As already pointed out, if miRNA and gene expression data derive from the same samples, a correlation analysis is used. For evaluating these relationships, the default method used is Spearman's correlation coefficient, as:

it does not need normally distributed data;
it does not assume linearity;
it is much more resistant to outliers.

However, the user can also decide to use other correlation methods, such as Pearson's and Kendall's correlation. Nevertheless, for NGS data it may happen that a certain number of ties is present in the expression values. This can be handled by spearman method as it computes a tie-corrected version of Spearman's coefficients. However, another correlation method that is suitable to perform rank correlation on tied data is the Kendall's tau-b method, usable with kendall.

Regarding correlation direction, since miRNAs mainly act as negative regulators, only negatively correlated miRNA-target pairs are evaluated, and statistical significance is calculated through a one-tailed t-test.

Please notice that if strong batch effects are noticed in expression data, it is recommended to remove them through the batchCorrection() function implemented in MIRit.

Moreover, if gene expression data and miRNA expression data derive from different samples (unpaired data), a correlation analysis can't be performed. However, one-sided association tests can be applied in these cases to evaluate if targets of down-regulated miRNAs are statistically enriched in up-regulated genes, and, conversely, if targets of up-regulated miRNAs are statistically enriched in down-regulated genes. In this case, Fisher's exact test can be used to assess the statistical significance of this inverse association. Moreover, Lancaster's mid-p adjustment can be applied since it has been shown that it increases statistical power while retaining Type I error rates. However, Fisher's exact test is a conditional test that requires the sum of both rows and columns of a contingency table to be fixed. Notably, this is not true for genomic data because it is likely that different datasets may lead to a different number of DEGs. Therefore, the default behavior in MIRit is to use a variant of Barnard's exact test, named Boschloo's exact test, that is suitable when group sizes of contingency tables are variable. Moreover, it is possible to demonstrate that Boschloo's test is uniformly more powerful compared to Fisher's exact test.

Finally, for unpaired data, the effect of DE-miRNAs on the expression of target genes can be estimated through rotation gene-set tests. In particular, a fast approximation to rotation gene-set testing called fry, implemented in the limma package, can be used to statistically quantify the influence of miRNAs on the expression changes of their target genes.

To speed up the identification of anti-correlated or anti-associated miRNA-target pairs, this function implements parallel computation via BiocParallel::bpparam(). In this regard, the parallelization behavior can be specified via the BPPARAM parameter.

References

Ritchie ME, Phipson B, Wu D, Hu Y, Law CW, Shi W, Smyth GK (2015). “limma powers differential expression analyses for RNA-sequencing and microarray studies.” Nucleic Acids Research, 43(7), e47. doi:10.1093/nar/gkv007.
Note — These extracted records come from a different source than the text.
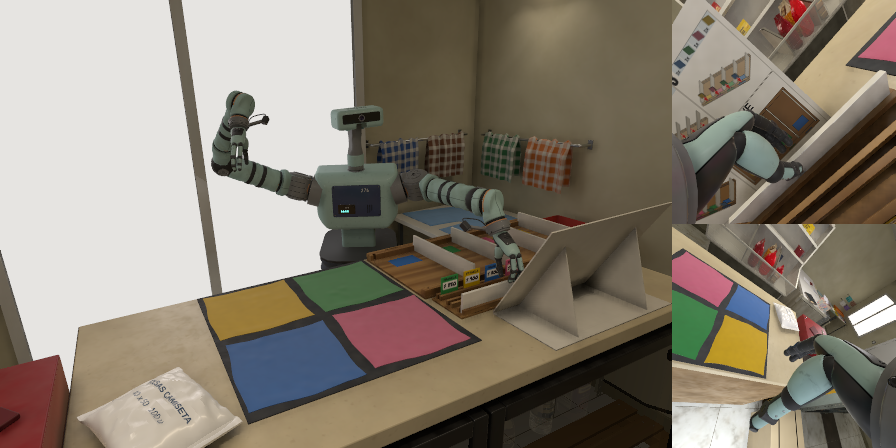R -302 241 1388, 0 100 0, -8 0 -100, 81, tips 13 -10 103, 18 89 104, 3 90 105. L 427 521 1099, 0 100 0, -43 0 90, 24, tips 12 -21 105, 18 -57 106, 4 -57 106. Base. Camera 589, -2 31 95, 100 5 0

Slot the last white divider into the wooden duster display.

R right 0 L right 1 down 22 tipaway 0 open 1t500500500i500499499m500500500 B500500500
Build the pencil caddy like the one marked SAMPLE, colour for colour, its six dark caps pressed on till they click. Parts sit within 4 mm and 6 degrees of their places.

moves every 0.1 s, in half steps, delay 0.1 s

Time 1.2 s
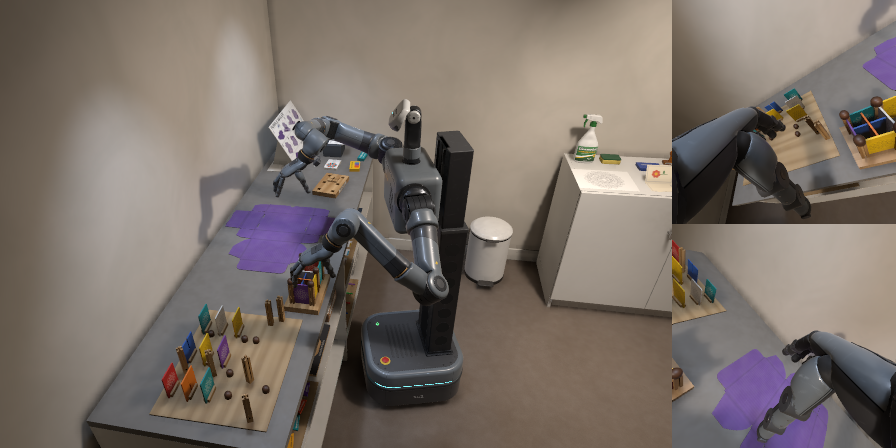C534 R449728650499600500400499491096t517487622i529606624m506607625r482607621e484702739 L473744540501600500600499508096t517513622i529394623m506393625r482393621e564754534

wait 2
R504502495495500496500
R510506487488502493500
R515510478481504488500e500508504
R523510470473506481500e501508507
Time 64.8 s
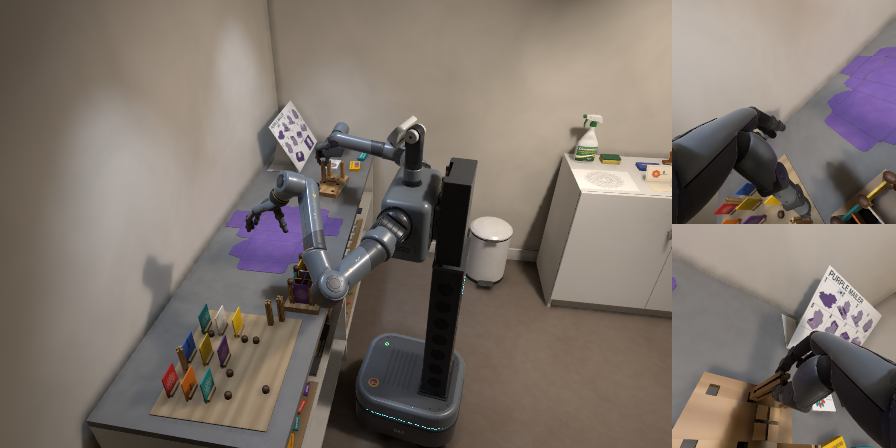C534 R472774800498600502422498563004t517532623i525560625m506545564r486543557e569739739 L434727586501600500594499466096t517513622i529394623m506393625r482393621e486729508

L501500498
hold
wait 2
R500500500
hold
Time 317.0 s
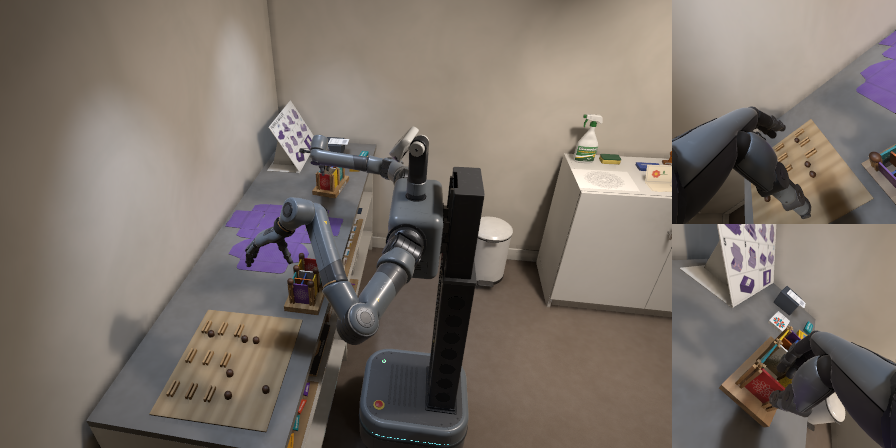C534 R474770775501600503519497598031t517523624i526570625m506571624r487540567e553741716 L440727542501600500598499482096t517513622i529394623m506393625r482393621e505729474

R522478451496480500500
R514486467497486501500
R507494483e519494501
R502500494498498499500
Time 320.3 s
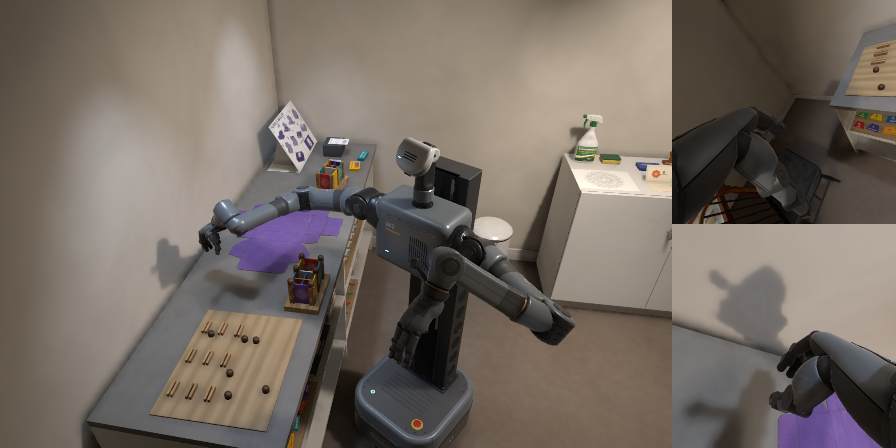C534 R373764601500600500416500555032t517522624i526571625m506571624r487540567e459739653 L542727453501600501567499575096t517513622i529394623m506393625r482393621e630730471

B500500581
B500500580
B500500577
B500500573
Di Wu and others, ROAST: rotation gene set tests for complex microarray experiments, Bioinformatics, Volume 26, Issue 17, September 2010, Pages 2176–2182, https://doi.org/10.1093/bioinformatics/btq401.

Routledge, R. D. (1994). Practicing Safe Statistics with the Mid-p. The Canadian Journal of Statistics / La Revue Canadienne de Statistique, 22(1), 103–110, https://doi.org/10.2307/3315826.

Boschloo R.D. (1970). "Raised Conditional Level of Significance for the 2x2-table when Testing the Equality of Two Probabilities". Statistica Neerlandica. 24: 1–35. doi:10.1111/j.1467-9574.1970.tb00104.x.

Author

Jacopo Ronchi, jacopo.ronchi@unimib.it

Examples

# load example MirnaExperiment object
obj <- loadExamples()

# perform integration analysis with default settings
obj <- mirnaIntegration(obj)
#> Since data derive from paired samples, a correlation test will be used.
#> Performing Spearman's correlation analysis...
#> A statistically significant correlation between 215 miRNA-target pairs was found!